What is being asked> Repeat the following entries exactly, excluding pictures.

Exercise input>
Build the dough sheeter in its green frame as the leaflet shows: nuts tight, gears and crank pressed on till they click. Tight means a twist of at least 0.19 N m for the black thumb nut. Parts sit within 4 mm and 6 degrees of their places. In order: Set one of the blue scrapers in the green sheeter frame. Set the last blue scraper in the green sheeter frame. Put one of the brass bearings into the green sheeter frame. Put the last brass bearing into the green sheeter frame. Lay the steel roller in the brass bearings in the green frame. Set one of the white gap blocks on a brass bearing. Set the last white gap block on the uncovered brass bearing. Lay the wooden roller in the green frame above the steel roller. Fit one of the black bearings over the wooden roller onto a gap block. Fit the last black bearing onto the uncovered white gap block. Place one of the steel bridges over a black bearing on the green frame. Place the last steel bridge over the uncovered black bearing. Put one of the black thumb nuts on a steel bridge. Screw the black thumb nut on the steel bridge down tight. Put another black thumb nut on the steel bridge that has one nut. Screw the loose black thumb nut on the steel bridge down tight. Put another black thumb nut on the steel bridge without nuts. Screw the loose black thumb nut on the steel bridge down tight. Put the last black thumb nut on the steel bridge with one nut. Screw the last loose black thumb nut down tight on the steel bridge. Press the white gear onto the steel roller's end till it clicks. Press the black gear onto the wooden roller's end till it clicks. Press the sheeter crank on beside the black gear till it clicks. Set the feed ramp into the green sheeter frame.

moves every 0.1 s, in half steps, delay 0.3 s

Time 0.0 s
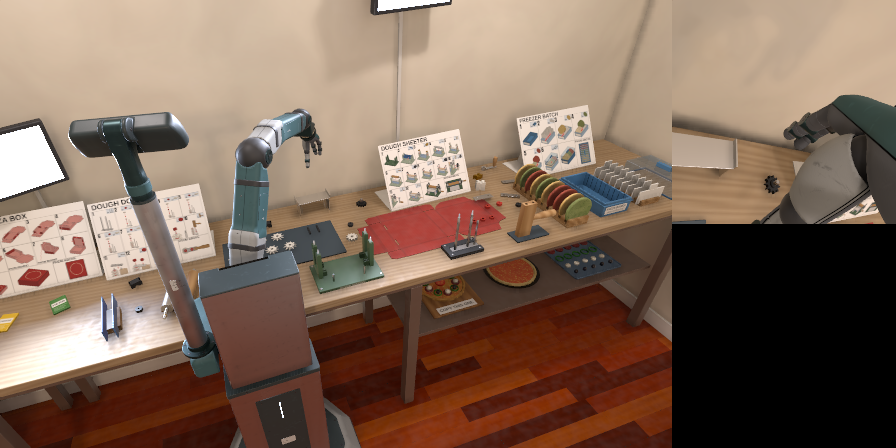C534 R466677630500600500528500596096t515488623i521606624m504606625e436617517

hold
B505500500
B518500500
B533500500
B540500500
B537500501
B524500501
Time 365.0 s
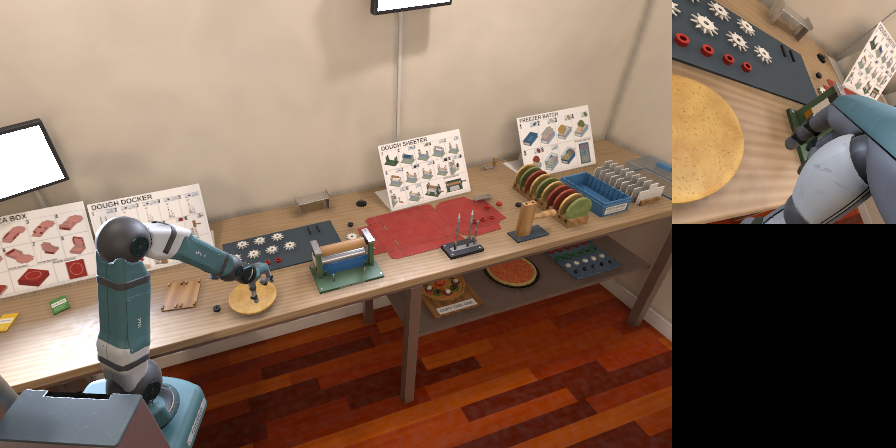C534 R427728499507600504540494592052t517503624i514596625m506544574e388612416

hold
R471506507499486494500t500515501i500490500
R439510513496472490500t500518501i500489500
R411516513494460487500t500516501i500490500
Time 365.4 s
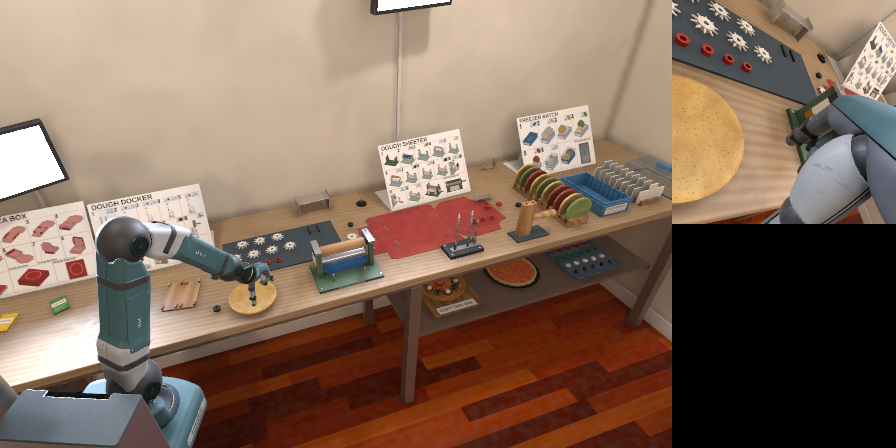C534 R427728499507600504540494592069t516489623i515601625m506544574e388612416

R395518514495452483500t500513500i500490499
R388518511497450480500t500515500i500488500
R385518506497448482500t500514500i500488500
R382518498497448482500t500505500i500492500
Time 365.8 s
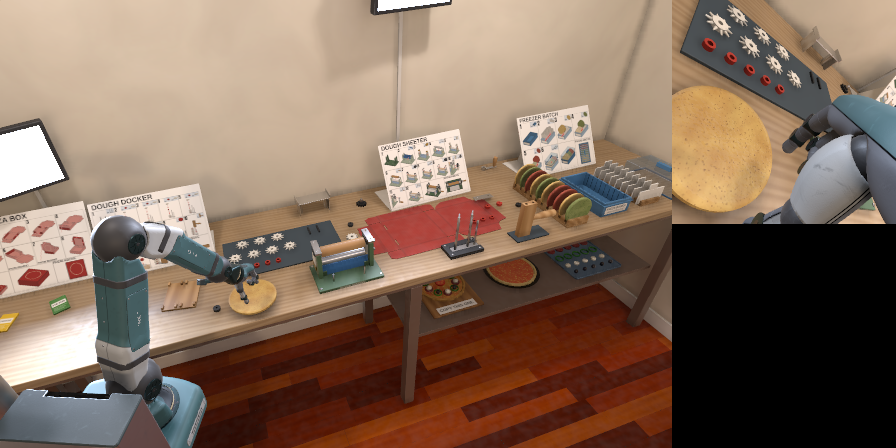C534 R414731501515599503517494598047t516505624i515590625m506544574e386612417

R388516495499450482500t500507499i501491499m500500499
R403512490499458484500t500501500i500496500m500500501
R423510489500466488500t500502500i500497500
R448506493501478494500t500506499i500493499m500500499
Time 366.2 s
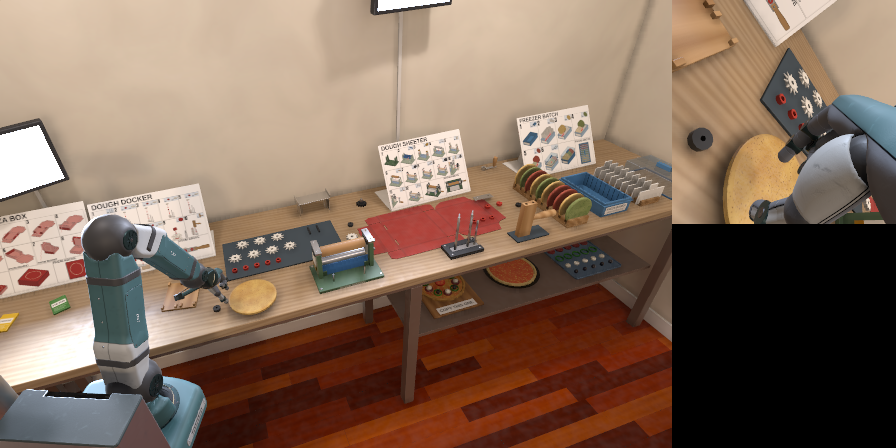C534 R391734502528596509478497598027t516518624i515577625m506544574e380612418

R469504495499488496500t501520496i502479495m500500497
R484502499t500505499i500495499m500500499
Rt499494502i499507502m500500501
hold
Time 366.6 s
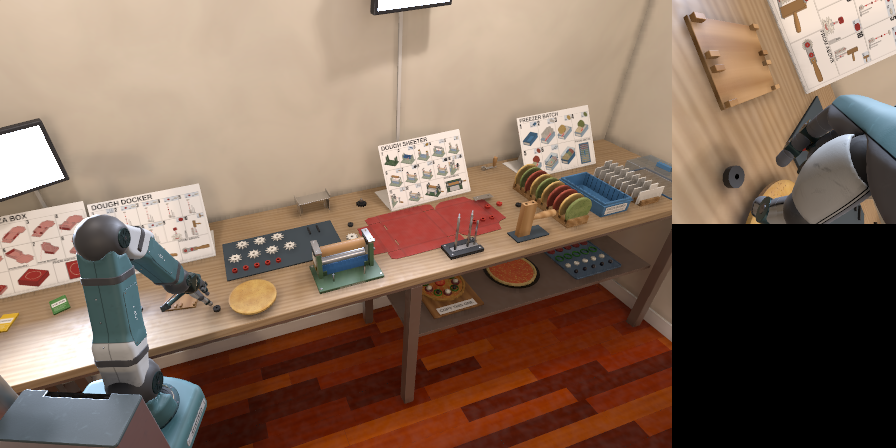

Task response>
Build the dough sheeter in its green frame as the leaflet shows: nuts tight, gears and crank pressed on till they click. Tight means a twist of at least 0.19 N m for the black thumb nut. Parts sit within 4 mm and 6 degrees of their places. In order: Set one of the blue scrapers in the green sheeter frame. Set the last blue scraper in the green sheeter frame. Put one of the brass bearings into the green sheeter frame. Put the last brass bearing into the green sheeter frame. Lay the steel roller in the brass bearings in the green frame. Set one of the white gap blocks on a brass bearing. Set the last white gap block on the uncovered brass bearing. Lay the wooden roller in the green frame above the steel roller. Fit one of the black bearings over the wooden roller onto a gap block. Fit the last black bearing onto the uncovered white gap block. Place one of the steel bridges over a black bearing on the green frame. Place the last steel bridge over the uncovered black bearing. Put one of the black thumb nuts on a steel bridge. Screw the black thumb nut on the steel bridge down tight. Put another black thumb nut on the steel bridge that has one nut. Screw the loose black thumb nut on the steel bridge down tight. Put another black thumb nut on the steel bridge without nuts. Screw the loose black thumb nut on the steel bridge down tight. Put the last black thumb nut on the steel bridge with one nut. Screw the last loose black thumb nut down tight on the steel bridge. Press the white gear onto the steel roller's end till it clicks. Press the black gear onto the wooden roller's end till it clicks. Press the sheeter crank on beside the black gear till it clicks. Set the feed ramp into the green sheeter frame.

moves every 0.1 s, in half steps, delay 0.3 s

Time 0.0 s
C534 R466677630500600500528500596096t515488623i521606624m504606625e436617517

hold
B505500500
B518500500
B533500500
B540500500
B537500501
B524500501
Time 365.0 s
C534 R427728499507600504540494592052t517503624i514596625m506544574e388612416

hold
R471506507499486494500t500515501i500490500
R439510513496472490500t500518501i500489500
R411516513494460487500t500516501i500490500
Time 365.4 s
C534 R427728499507600504540494592069t516489623i515601625m506544574e388612416

R395518514495452483500t500513500i500490499
R388518511497450480500t500515500i500488500
R385518506497448482500t500514500i500488500
R382518498497448482500t500505500i500492500
Time 365.8 s
C534 R414731501515599503517494598047t516505624i515590625m506544574e386612417

R388516495499450482500t500507499i501491499m500500499
R403512490499458484500t500501500i500496500m500500501
R423510489500466488500t500502500i500497500
R448506493501478494500t500506499i500493499m500500499
Time 366.2 s
C534 R391734502528596509478497598027t516518624i515577625m506544574e380612418

R469504495499488496500t501520496i502479495m500500497
R484502499t500505499i500495499m500500499
Rt499494502i499507502m500500501
hold
Time 366.6 s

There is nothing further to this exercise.